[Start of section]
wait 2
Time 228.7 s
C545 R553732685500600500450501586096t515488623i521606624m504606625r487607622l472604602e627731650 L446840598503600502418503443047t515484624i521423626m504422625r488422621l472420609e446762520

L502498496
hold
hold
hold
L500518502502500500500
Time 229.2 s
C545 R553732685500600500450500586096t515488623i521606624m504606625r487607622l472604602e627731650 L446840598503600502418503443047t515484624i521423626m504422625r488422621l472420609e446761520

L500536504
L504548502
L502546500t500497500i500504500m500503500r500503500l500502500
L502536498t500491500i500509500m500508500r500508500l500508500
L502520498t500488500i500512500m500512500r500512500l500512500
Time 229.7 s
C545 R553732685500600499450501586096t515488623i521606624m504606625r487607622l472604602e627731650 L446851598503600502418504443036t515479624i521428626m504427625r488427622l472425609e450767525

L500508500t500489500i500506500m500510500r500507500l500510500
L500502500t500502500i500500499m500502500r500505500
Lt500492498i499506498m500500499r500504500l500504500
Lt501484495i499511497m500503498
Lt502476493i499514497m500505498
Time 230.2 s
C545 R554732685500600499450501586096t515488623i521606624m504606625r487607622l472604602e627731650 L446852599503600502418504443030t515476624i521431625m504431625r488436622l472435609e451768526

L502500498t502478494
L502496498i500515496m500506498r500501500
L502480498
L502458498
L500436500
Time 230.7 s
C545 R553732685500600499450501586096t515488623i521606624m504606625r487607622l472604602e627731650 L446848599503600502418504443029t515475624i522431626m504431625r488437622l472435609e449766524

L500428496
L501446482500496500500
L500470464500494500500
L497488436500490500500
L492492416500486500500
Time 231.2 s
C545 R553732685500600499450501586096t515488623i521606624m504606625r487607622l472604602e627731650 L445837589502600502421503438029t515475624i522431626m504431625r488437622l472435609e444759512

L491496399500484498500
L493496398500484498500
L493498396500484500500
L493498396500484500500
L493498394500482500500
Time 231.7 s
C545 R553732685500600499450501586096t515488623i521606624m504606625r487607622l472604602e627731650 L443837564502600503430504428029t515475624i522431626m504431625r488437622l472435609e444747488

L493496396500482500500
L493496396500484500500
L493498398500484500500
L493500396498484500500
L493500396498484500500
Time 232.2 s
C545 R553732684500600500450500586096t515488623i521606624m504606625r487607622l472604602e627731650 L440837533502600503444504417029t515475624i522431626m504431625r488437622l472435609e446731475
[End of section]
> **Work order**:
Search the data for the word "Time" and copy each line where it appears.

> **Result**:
Time 228.7 s
Time 229.2 s
Time 229.7 s
Time 230.2 s
Time 230.7 s
Time 231.2 s
Time 231.7 s
Time 232.2 s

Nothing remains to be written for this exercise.